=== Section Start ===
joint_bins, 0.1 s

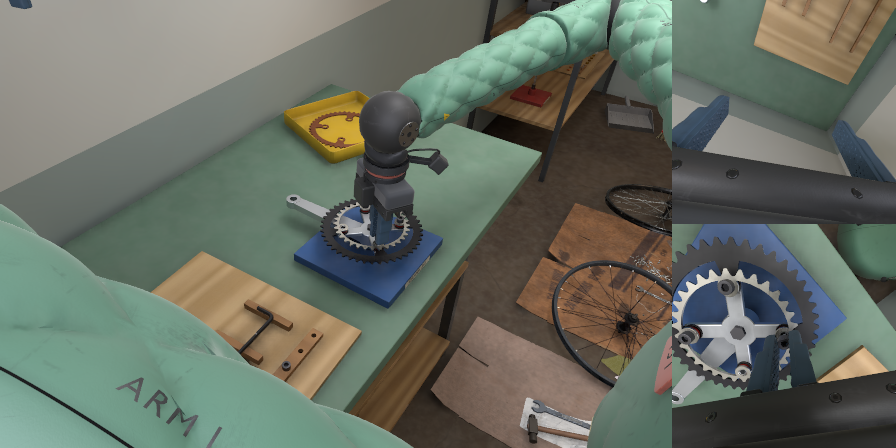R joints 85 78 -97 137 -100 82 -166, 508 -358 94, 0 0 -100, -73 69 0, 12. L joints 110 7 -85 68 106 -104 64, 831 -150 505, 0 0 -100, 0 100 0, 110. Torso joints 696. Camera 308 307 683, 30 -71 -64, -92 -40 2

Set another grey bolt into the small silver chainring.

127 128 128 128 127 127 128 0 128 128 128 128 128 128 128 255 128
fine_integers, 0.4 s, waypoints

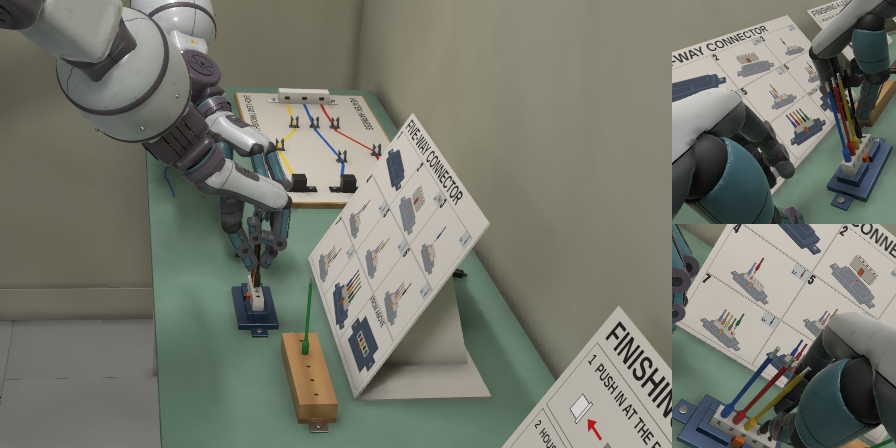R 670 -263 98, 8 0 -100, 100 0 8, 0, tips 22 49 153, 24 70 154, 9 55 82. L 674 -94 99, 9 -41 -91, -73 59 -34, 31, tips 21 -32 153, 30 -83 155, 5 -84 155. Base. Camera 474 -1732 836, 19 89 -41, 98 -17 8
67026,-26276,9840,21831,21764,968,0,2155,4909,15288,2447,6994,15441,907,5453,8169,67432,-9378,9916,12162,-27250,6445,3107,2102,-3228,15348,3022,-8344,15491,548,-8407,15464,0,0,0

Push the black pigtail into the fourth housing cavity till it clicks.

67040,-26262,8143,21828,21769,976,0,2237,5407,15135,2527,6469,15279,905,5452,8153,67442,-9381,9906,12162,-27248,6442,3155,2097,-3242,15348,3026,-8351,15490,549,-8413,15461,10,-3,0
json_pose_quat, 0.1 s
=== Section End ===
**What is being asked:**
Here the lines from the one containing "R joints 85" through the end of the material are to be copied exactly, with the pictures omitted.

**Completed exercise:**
R joints 85 78 -97 137 -100 82 -166, 508 -358 94, 0 0 -100, -73 69 0, 12. L joints 110 7 -85 68 106 -104 64, 831 -150 505, 0 0 -100, 0 100 0, 110. Torso joints 696. Camera 308 307 683, 30 -71 -64, -92 -40 2

Set another grey bolt into the small silver chainring.

127 128 128 128 127 127 128 0 128 128 128 128 128 128 128 255 128
fine_integers, 0.4 s, waypoints

R 670 -263 98, 8 0 -100, 100 0 8, 0, tips 22 49 153, 24 70 154, 9 55 82. L 674 -94 99, 9 -41 -91, -73 59 -34, 31, tips 21 -32 153, 30 -83 155, 5 -84 155. Base. Camera 474 -1732 836, 19 89 -41, 98 -17 8
67026,-26276,9840,21831,21764,968,0,2155,4909,15288,2447,6994,15441,907,5453,8169,67432,-9378,9916,12162,-27250,6445,3107,2102,-3228,15348,3022,-8344,15491,548,-8407,15464,0,0,0

Push the black pigtail into the fourth housing cavity till it clicks.

67040,-26262,8143,21828,21769,976,0,2237,5407,15135,2527,6469,15279,905,5452,8153,67442,-9381,9906,12162,-27248,6442,3155,2097,-3242,15348,3026,-8351,15490,549,-8413,15461,10,-3,0
json_pose_quat, 0.1 s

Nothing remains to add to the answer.